The Activity Series you are referring to actually relates specifically to aqueous (i.e. water) solutions. There are some special features of the lithium ion that sets it apart from other alkali metal ions, and makes it a much more low-energy species in aqueous solution.

The lithium ion is much smaller than any of the other alkali metal ions. You might know that when we talk about Mg(2+) or Al(3+) in aqueous solution, we are really talking about Mg(H2O)6 (2+) and Al(H2O)6 (3+), because these small multiply charged positive ions strongly attract the negative oxygen parts of the water molecules. Lithium, even though it has only a single positive charge, is small enough that it can also attract water molecules in this way. Sodium and the other alkali metals only bind to water very much more weakly. They are large, and have only a single charge.

If you look at ionization potentials of the alkali metals, which relate to the gas phase ions, you will find the order
Cs<Rb<K<Na<Li,
as you would expect from the periodic table.
But if you look at reduction potentials, known as the Electrochemical Series or your Activity Series, you find the order
Li<Cs<Rb<K<Na
because these values relate to the aqueous ions.

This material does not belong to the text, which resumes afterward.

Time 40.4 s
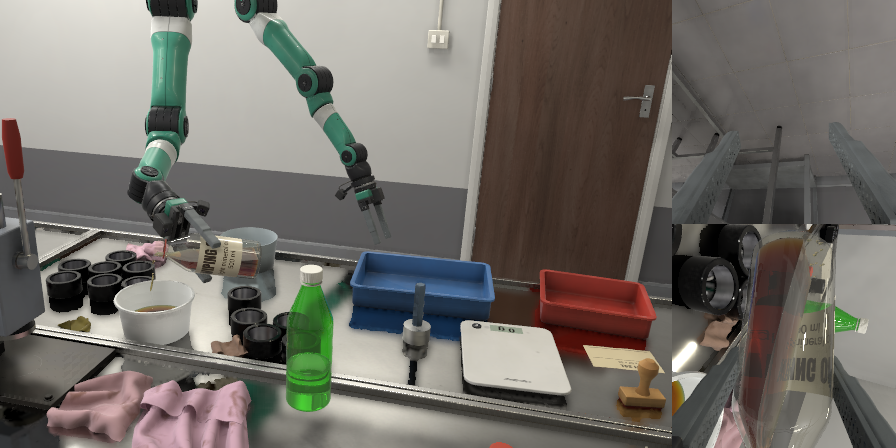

This effect is discussed in detail in many University level Inorganic Chemistry texts (e.g. Greenwood & Earnshaw, Chemistry of the Elements, p. 87). It is not usually covered in high school chemistry, beyond the barest mention.

Incidentally, the electrochemical series is determined by electrode potentials. The idea of actually setting up a Cs(metal)|Cs+(aqueous) electrode in a half-cell with a standard hydrogen electrode to measure the emf is a nonsense: the Cs metal would explode when it contacted the water! But there is a fairly straightforward way of working out what the electrode potential "would be" from the standard free energies of the various materials involved, which can be obtained experimentally.